For thread safe access the RandomAccessInputStream has to be created on request 
of a specific thread and method which wants to read the data. Thus the 
COSInputStream would have to store the thread safe RandomAccessRead 
implementation (as it does so indirectly now for the ScratchFileBuffer 
underlying the RandomAccessInputStream) and would have a method for creating a 
RandomAccessInputStream each time it is needed (beeing only a small access 
wrapper for the data).

 

> Parse error reading document from several threads
> -------------------------------------------------
>
>                 Key: PDFBOX-4559
>                 URL: https://issues.apache.org/jira/browse/PDFBOX-4559
>             Project: PDFBox
>          Issue Type: Bug
>          Components: Documentation, Rendering
>    Affects Versions: 2.0.15
>         Environment: Oracle Java 8 update125 on both Mac OS X and centos
>            Reporter: Jack
>            Priority: Major
>              Labels: concurrency, multithreading, type1, type1font
>         Attachments: test.pdf
>
>
> I got following error while running a simple parallel rendering code. 
> However, the error doesn't happen when I change parallelStream to sequential 
> (stream()).

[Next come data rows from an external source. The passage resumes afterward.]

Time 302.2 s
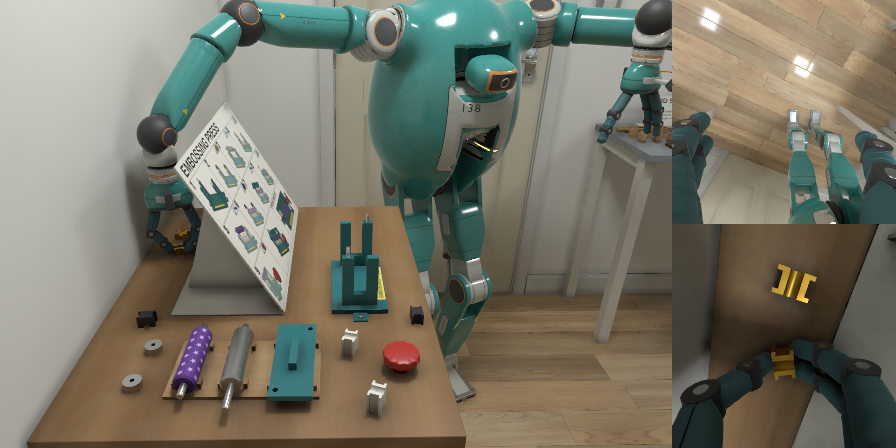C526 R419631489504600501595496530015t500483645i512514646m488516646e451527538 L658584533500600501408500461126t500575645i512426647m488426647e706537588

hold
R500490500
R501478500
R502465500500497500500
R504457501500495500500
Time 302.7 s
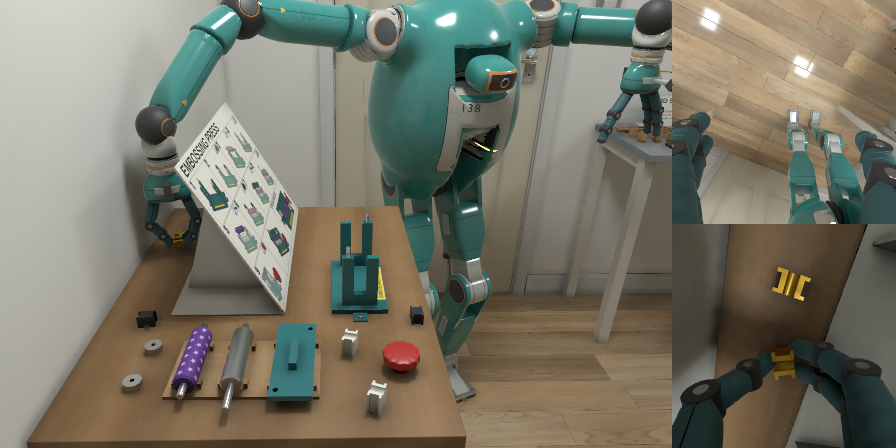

Interestingly, both methods will render exact same images. I saw 
> a possible related ticket PDFBOX-3654. But seems that issue was fixed. I'd 
> like to learn if we have some more bugs related?  
> *Sample code*:
> {code:java}
> PDDocument document = PDDocument.load(new File(pdfFilename));
> List<PDDocument> pdfPages = new Splitter().split(document);
> pdfPages.parallelStream().forEach(page -> {
>  try {
> PDFRenderer renderer = new PDFRenderer(page);
> renderer.renderImageWithDPI(0, 180, ImageType.RGB); // change dpi to your 
> number
> } catch (IOException e) {
>  System.out.println(e);
> }
> try {
>  pdfPage.close();
> } catch (IOException ignored) {
> }
> });
> try {
>  document.close();
> } catch (IOException ignored) {
> }
> {code}
>  
> *Error log*:
> {noformat}
> ERROR [PDType1Font] Can't read the embedded Type1 font POAEND+Gotham-Book
> java.io.IOException: unexpected closing parenthesis
>  at org.apache.fontbox.type1.Type1Lexer.readToken(Type1Lexer.java:123) 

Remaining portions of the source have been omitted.